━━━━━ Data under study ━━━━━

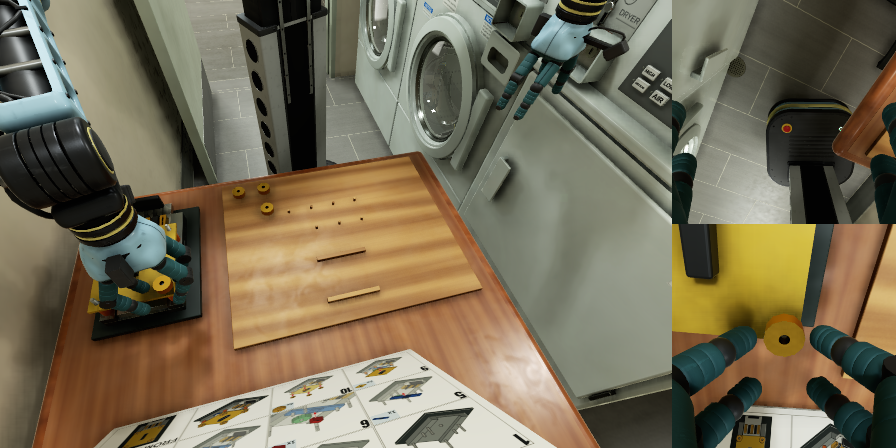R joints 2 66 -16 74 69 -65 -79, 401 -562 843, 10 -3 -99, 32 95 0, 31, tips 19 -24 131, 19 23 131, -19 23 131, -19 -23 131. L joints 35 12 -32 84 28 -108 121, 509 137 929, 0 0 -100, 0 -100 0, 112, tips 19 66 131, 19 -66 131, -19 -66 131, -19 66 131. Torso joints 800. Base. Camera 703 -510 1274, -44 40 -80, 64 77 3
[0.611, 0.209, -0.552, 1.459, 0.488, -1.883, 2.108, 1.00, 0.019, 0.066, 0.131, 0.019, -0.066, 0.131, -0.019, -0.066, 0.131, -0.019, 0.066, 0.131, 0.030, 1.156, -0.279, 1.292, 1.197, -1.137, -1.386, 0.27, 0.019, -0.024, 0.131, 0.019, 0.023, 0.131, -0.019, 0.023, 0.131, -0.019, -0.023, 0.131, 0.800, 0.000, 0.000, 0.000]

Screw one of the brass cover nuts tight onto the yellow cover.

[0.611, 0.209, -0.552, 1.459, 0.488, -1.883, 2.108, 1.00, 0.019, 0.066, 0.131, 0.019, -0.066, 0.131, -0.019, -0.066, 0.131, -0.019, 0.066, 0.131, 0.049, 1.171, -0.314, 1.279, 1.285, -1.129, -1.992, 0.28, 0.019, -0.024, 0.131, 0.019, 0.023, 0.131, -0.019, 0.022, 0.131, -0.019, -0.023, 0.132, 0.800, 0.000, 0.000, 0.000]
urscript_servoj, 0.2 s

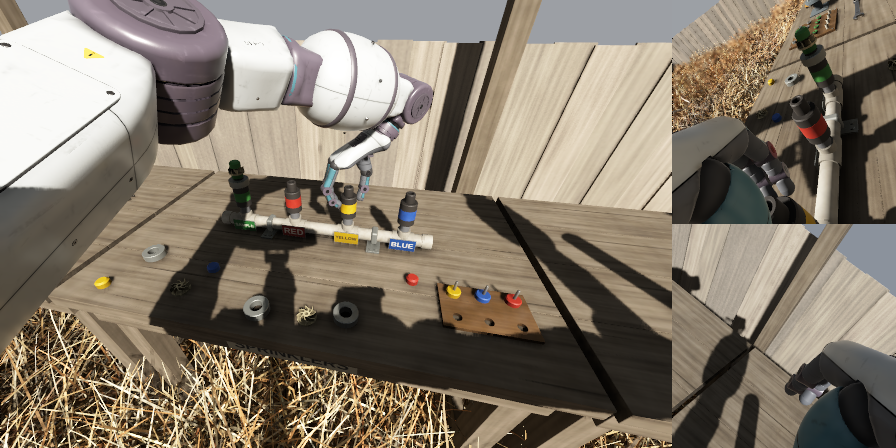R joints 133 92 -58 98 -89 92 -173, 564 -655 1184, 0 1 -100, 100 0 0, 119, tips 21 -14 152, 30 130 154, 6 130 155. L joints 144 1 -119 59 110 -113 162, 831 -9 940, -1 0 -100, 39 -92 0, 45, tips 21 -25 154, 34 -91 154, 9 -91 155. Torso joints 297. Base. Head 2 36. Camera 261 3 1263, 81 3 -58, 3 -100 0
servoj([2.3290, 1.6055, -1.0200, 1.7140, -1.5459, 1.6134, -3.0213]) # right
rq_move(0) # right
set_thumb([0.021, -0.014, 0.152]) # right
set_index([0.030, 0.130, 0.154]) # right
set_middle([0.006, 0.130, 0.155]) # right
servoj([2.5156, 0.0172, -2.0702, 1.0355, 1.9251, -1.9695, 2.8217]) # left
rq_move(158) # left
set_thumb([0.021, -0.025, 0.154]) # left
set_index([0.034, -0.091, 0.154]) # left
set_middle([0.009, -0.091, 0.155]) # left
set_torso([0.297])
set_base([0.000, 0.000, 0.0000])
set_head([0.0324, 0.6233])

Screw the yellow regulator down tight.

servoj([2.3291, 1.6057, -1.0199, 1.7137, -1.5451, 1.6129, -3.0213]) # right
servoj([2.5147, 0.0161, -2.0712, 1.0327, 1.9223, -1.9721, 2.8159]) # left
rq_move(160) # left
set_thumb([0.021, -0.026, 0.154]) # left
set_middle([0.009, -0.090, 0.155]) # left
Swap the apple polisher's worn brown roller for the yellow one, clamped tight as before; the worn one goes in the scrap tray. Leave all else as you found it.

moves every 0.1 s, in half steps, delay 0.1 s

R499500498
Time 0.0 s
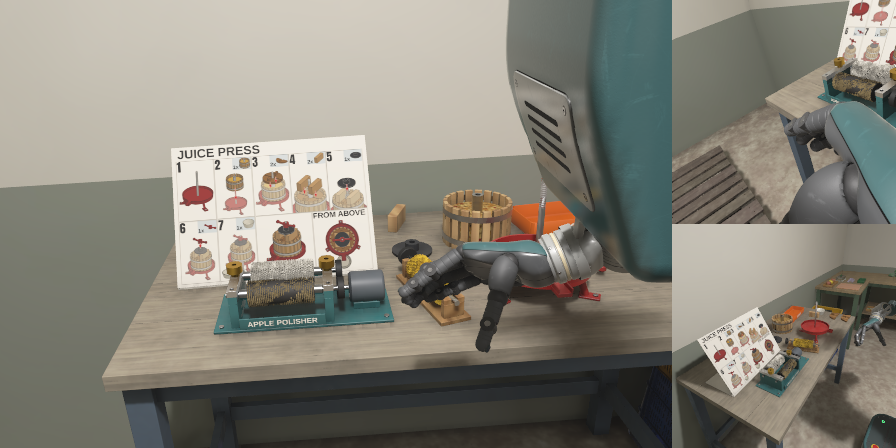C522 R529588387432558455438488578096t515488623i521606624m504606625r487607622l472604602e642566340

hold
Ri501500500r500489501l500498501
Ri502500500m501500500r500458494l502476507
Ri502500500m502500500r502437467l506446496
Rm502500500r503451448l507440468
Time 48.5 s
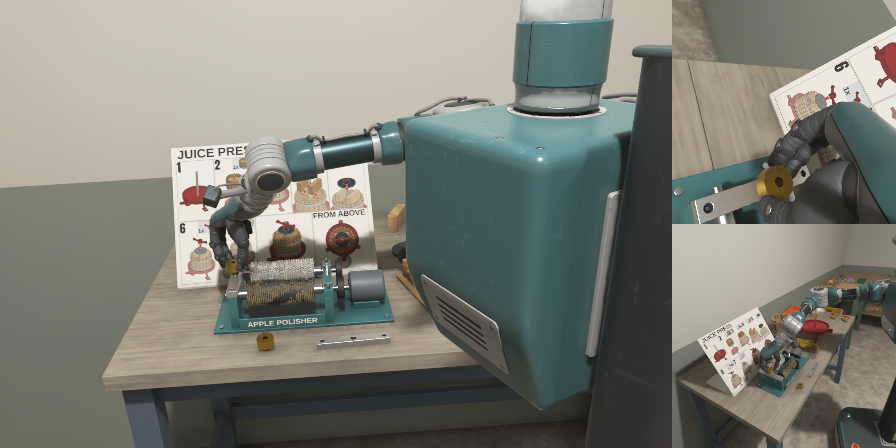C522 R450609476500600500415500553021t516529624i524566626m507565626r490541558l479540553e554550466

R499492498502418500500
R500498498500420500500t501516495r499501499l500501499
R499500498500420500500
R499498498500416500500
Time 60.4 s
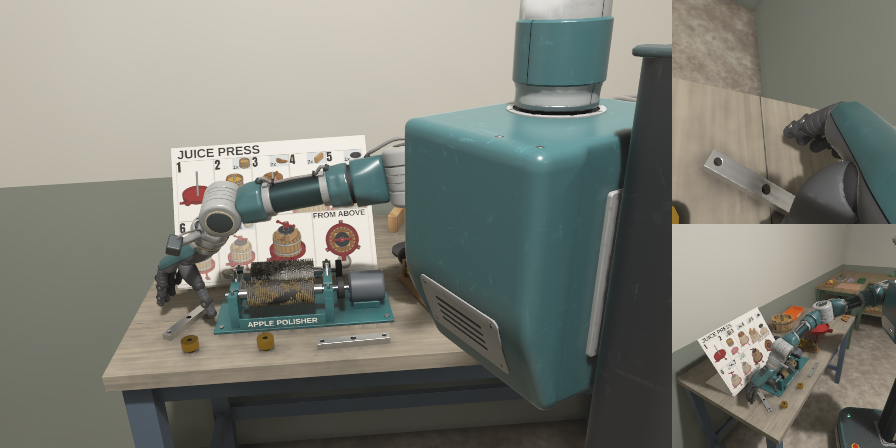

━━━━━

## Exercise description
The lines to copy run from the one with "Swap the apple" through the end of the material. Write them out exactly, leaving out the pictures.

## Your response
Swap the apple polisher's worn brown roller for the yellow one, clamped tight as before; the worn one goes in the scrap tray. Leave all else as you found it.

moves every 0.1 s, in half steps, delay 0.1 s

R499500498
Time 0.0 s
C522 R529588387432558455438488578096t515488623i521606624m504606625r487607622l472604602e642566340

hold
Ri501500500r500489501l500498501
Ri502500500m501500500r500458494l502476507
Ri502500500m502500500r502437467l506446496
Rm502500500r503451448l507440468
Time 48.5 s
C522 R450609476500600500415500553021t516529624i524566626m507565626r490541558l479540553e554550466

R499492498502418500500
R500498498500420500500t501516495r499501499l500501499
R499500498500420500500
R499498498500416500500
Time 60.4 s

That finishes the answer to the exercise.